From: Sudakshina Das <sudi.das@arm.com>
To: Christophe Lyon <christophe.lyon@linaro.org>
Cc: James Greenhalgh <james.greenhalgh@arm.com>,
"gcc-patches@gcc.gnu.org" <gcc-patches@gcc.gnu.org>,
nd <nd@arm.com>, Richard Earnshaw <Richard.Earnshaw@arm.com>,
Marcus Shawcroft <Marcus.Shawcroft@arm.com>
Subject: Re: [PATCH PR81647][AARCH64] Fix handling of Unordered Comparisons in aarch64-simd.md
Date: Tue, 20 Mar 2018 10:58:00 -0000 [thread overview]
Message-ID: <d29a367b-6614-5a4f-21e8-13135243298f@arm.com> (raw)

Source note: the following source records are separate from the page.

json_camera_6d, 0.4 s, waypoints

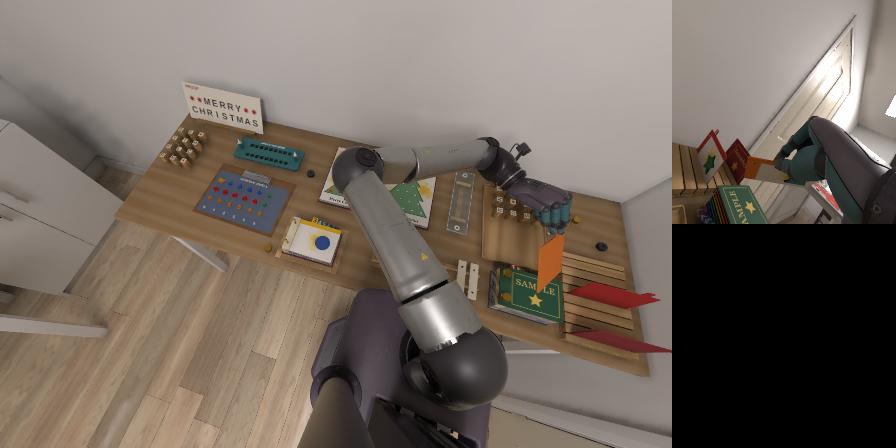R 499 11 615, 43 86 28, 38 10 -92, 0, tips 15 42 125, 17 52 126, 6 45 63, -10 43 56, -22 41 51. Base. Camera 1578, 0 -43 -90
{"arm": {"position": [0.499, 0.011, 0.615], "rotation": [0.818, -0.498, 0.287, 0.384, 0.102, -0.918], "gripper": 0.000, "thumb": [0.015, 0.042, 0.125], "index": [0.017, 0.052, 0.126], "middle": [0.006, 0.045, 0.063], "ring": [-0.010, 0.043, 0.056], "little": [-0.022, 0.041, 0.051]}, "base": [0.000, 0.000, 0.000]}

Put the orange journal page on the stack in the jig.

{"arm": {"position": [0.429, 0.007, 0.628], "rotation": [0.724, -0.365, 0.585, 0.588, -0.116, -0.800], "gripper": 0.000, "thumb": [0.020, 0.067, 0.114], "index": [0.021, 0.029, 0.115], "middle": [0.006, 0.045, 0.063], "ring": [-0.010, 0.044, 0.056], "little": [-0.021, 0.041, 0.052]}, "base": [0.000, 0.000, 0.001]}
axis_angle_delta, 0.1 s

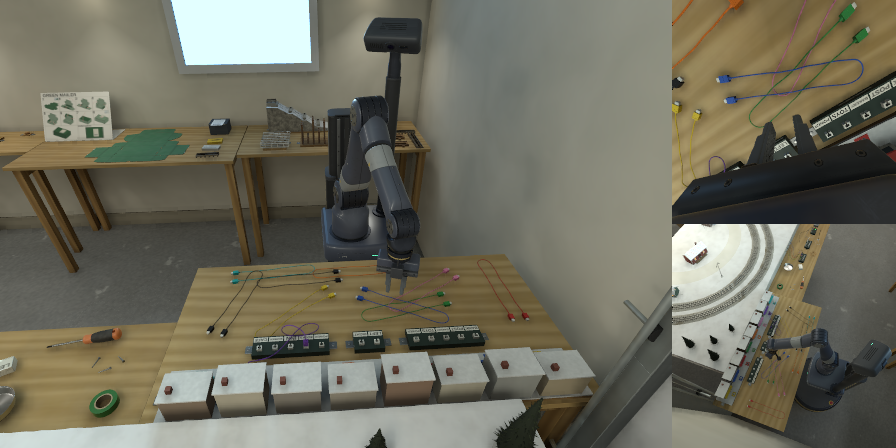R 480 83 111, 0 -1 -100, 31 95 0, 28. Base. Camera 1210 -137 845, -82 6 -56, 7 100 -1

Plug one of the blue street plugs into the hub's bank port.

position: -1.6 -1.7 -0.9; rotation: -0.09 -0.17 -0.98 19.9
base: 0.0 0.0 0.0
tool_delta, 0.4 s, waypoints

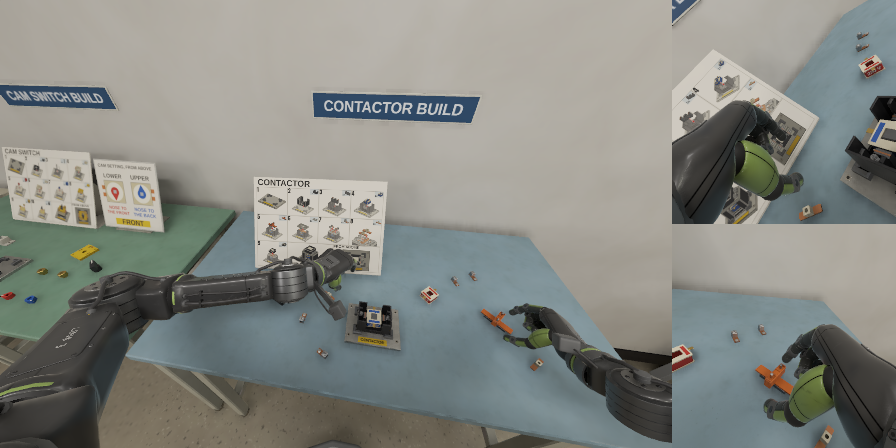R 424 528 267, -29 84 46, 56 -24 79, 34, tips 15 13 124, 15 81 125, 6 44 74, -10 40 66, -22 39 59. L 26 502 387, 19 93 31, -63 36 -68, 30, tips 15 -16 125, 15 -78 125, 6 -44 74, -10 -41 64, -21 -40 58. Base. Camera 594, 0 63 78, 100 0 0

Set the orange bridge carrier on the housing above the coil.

In-Reply-To: <CAKdteOb1Ue_RDgUO839+_KBZVkZqUXcE-f9KG6iLN8ChwxQwFA@mail.gmail.com>
Hi
On 20/03/18 08:13, Christophe Lyon wrote:
> On 19 March 2018 at 19:55, Sudakshina Das <sudi.das@arm.com> wrote:
>> Hi
>>
>>
>> On 19/03/18 14:29, James Greenhalgh wrote:
>>>
>>> On Fri, Dec 15, 2017 at 11:57:46AM +0000, Sudi Das wrote:
>>>>
>>>> Hi
>>>>
>>>> This patch fixes the inconsistent behavior observed at -O3 for the
>>>> unordered comparisons. According to the online docs
>>>>
>>>> (https://gcc.gnu.org/onlinedocs/gcc-7.2.0/gccint/Unary-and-Binary-Expressions.html),
>>>> all of the following should not raise an FP exception:
>>>> - UNGE_EXPR
>>>> - UNGT_EXPR
>>>> - UNLE_EXPR
>>>> - UNLT_EXPR
>>>> - UNEQ_EXPR
>>>> Also ORDERED_EXPR and UNORDERED_EXPR should only return zero or one.
>>>>
>>>> The aarch64-simd.md handling of these were generating exception raising
>>>> instructions such as fcmgt. This patch changes the instructions that are
>>>> emitted to in order to not give out the exceptions. We first check each
>>>> operand for NaNs and force any elements containing NaN to zero before
>>>> using them in the compare.
>>>>
>>>> Example: UN<cc> (a, b) -> UNORDERED (a, b) | (cm<cc> (isnan (a) ? 0.0 :
>>>> a, isnan (b) ? 0.0 : b))
>>>>
>>>>
>>>> The ORDERED_EXPR is now handled as (cmeq (a, a) & cmeq (b, b)) and
>>>> UNORDERED_EXPR as ~ORDERED_EXPR and UNEQ as (~ORDERED_EXPR | cmeq (a,b)).
>>>>
>>>> Testing done: Checked for regressions on bootstrapped
>>>> aarch64-none-linux-gnu and added a new test case.
>>>>
>>>> Is this ok for trunk? This will probably need a back-port to
>>>> gcc-7-branch as well.
>>>
>>>
>>> OK.
>>>
>>> Let it soak on trunk for a while before the backport.
>>
>>
>> Thanks. Committed to trunk as r258653. Will wait a week before backport.
>>
>
> Hi,
>
> As the test failed to compile on aarch64 bare-metal targets, I added
> /* { dg-require-effective-target fenv_exceptions } */
> as obvious (r258672).
>
> 2018-03-20 Christophe Lyon <christophe.lyon@linaro.org>
>
> PR target/81647
> * gcc.target/aarch64/pr81647.c: Require fenv_exceptions.
>
> Index: testsuite/gcc.target/aarch64/pr81647.c
> ===================================================================
> --- testsuite/gcc.target/aarch64/pr81647.c (revision 258671)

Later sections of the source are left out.